Make this Notebook Trusted to load map: File -> Trust Notebook

We can use the above interactive map to select a glacier to look at in more detail below.

However, notice that while the above code correctly produces a plot, it also throws a warning. We’re going to ignore the warning for now, but if you’re interested in a detailed example of how to trouble shoot and resolve this type of warning, check out the appendix

We write bbox_dc to file so that we can use it in the appendix

bbox_dc.to_file("../data/vector_data/bbox_dc.geojson")
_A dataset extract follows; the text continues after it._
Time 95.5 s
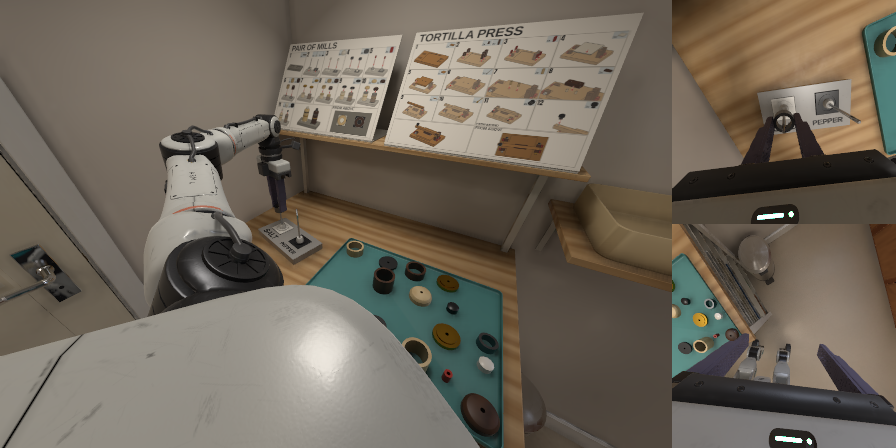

C. Combine raster and vector data#

1) Use vector data to crop raster data#

If we want to dig in and analyze this velocity dataset at smaller spatial scales, we first need to subset it. The following section and the next notebook (Exploratory data analysis of a single glacier) will focus on the spatial scale of a single glacier.

The glacier we’ll focus on is in the southeastern region of Tibetan Plateau in the Hengduan mountain range. It was selected in part because it is large enough that we should be able to observe velocity variability within the context of the spatial resolution of the ITS_LIVE dataset but is not so large that it is an extreme outlier for glaciers in the region.

# Select a  glacier to subset to
single_glacier_vec = se_asia_subset.loc[se_asia_subset["rgi_id"] == "RGI2000-v7.0-G-15-16257"]
single_glacier_vec

	rgi_id	o1region	o2region	glims_id	anlys_id	subm_id	src_date	cenlon	cenlat	utm_zone	...	zmin_m	zmax_m	zmed_m	zmean_m	slope_deg	aspect_deg	aspect_sec	dem_source	lmax_m	geometry
16256	RGI2000-v7.0-G-15-16257	15	15-03	G095962E29920N	930314	752	2005-09-08T00:00:00	95.961972	29.920094	46	...	4320.7065	5937.84	5179.605	5131.8877	22.803406	100.811325	3	COPDEM30	5958	POLYGON Z ((788176.951 3315860.842 0.000, 7882...

1 rows × 29 columns

# Write it to file to that it can be used later
single_glacier_vec.to_file("../data/single_glacier_vec.json", driver="GeoJSON")

Check to see if the ITS_LIVE raster dataset has an assigned CRS attribute. We already know that the data is projected in the correct coordinate reference system (CRS), but the object may not be ‘CRS-aware’ yet (ie. have an attribute specifying its CRS). This is necessary for spatial operations such as clipping and reprojection. If dc doesn’t have a CRS attribute, use rio.write_crs() to assign it. For more detail, see Rioxarray’s CRS Management documentation.

dc.rio.crs

CRS.from_epsg(32646)

Now, use the subset vector data object and Rioxarray’s .clip() method to crop the data cube.

%%time

single_glacier_raster = dc.rio.clip(single_glacier_vec.geometry, single_glacier_vec.crs)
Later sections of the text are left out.